AuthorMurphy, Troy A.
PositionSpecial Issue: Argumentation and the U.S. Senate

As Congress opened its 104th session in early January, 1995, both the House of Representatives and the Senate were under Republican party control for the first time in over 40 years. Marked by media fanfare usually reserved for presidential inaugurations, those first few days of the legislative session focused the nation's attention primarily on the House of Representatives, the new Speaker of the House Newt Gingrich, and the implementation of the Republican campaign manifesto known as the Contract with America. As a symbolic indication of the new Republican workmanlike spirit, Gingrich delivered on a campaign promise and presided over the longest first day in the history of American Government.

On the other side of the Capitol building, however, the revolutionary spirit was much more tempered. For most of the first two days, the meticulous U.S. Senate debated an amendment by Senator Tom Harkin of Iowa that would have greatly reduced the power of the much embattled procedural rule known as the Senate filibuster. With the glow of the national media on Gingrich and the House, the upper chamber's laggard deliberations went largely unnoticed.
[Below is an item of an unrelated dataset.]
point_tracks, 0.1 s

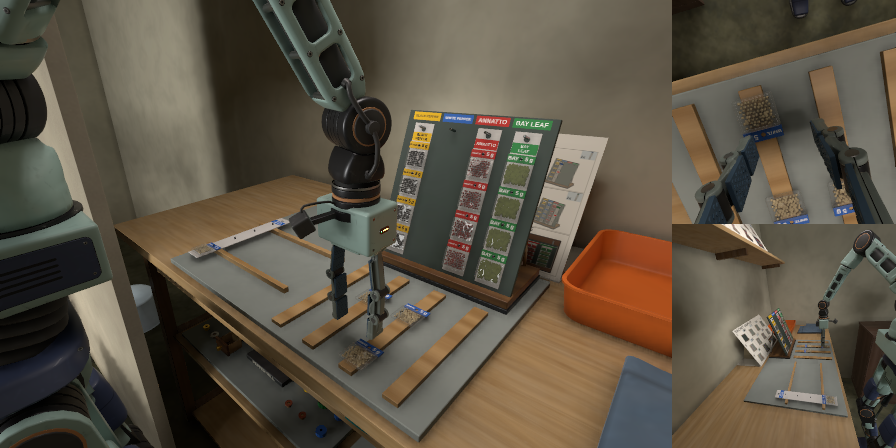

The contrast between the two bodies was similarly evident throughout the celebrated first 100 days of the 104th Congress as the House of Representatives quickly, if not hastily, passed nine of the ten Contract with America items only to see those same measures pile up on the other side of the building, backlogged in the Senate docket. In both historical design and contemporary practice, there is no monolithic Congress; the House of Representatives and the Senate are two very different institutions.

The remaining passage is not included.